11. RETENTION PERIOD
- 11.1 Where an Award is subject to a Retention Period, then prior to the Release Date of that Award (or payment of any cash pursuant to rule 10.2), the Participant must enter into:
- 11.1.1 an agreement with the Company not to transfer, assign, charge or otherwise dispose of their Shares in any way and where the Shares are held by a nominee, not to instruct such nominee to transfer the legal ownership of the Shares to the Participant or any other person (including any company or trustee) at any time prior to the end of the Retention Period save in accordance with rule 11.2.2 or with the prior written consent of the Board; and
- 11.1.2 any tax elections required by the Board.
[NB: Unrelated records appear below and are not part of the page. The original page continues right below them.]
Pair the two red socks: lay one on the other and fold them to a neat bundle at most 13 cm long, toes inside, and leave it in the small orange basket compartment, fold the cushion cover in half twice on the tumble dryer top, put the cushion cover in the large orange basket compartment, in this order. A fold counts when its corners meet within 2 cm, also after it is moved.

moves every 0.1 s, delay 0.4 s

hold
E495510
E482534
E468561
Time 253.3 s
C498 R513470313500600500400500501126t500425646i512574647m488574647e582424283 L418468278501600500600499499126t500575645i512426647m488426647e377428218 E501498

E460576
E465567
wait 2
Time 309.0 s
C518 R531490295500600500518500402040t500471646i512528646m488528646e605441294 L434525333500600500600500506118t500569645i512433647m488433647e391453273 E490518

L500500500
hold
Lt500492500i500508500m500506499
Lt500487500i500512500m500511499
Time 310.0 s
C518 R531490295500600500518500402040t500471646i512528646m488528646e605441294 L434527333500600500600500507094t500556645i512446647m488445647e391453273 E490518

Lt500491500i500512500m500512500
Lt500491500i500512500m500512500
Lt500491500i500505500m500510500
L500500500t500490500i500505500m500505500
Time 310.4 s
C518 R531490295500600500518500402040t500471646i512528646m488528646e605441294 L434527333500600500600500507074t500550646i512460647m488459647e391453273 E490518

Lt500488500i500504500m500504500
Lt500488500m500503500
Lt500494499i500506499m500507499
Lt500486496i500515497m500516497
- 11.2 In respect of Shares acquired following the Release (or, where applicable, exercise) of an Award but before the expiry of the Retention Period:
- 11.2.1 the Participant will be entitled to vote and to receive dividends and have all other rights of a shareholder in respect of the Shares from the date the Participant becomes the beneficial owner; but
- 11.2.2 the Participant may not transfer, assign, charge or otherwise dispose of in any way the Shares or any interest in them until the end of the Retention Period, except in the case of:
- (a) the sale of sufficient entitlements nil-paid in relation to a Share to take up the balance of the entitlements under a rights issue;
- (b) the occurrence of one of the events described in rule 15, in which case any consideration received will, unless the Board determines otherwise, be held on the same terms as the Shares in respect of which it was payable (and the Participant will enter into any such amended or further agreements and/or elections as may be required to facilitate the same); or
- (c) to fund any Tax Liability in accordance with rule 12,
or unless otherwise permitted by the Board (and in which case the Board may attach such conditions to any such permission to transfer, assign, charge or otherwise dispose or some or all of the relevant Shares as it considers appropriate).
- 11.3 If the Participant does not enter into any such agreement and/or election during a period specified by the Board, the Award will lapse.
- 11.4 The Board will issue or transfer the legal and/or beneficial ownership of Shares for no consideration to such person or persons as it may determine, to be held throughout the Retention Period in accordance with this rule 11.
12. TAXATION AND REGULATORY ISSUES
- 12.1 A Participant will be responsible for and indemnifies each relevant Group Member and the Trustee against any Tax Liability relating to their Award. Any Group Member and/or the Trustee may withhold an amount equal to such Tax Liability from any amounts due to the Participant (to the extent such withholding is lawful) and/or make any other arrangements as it considers appropriate to ensure recovery of such Tax Liability including, without limitation, the sale of sufficient Shares acquired pursuant to the Award to realise an amount equal to the Tax Liability.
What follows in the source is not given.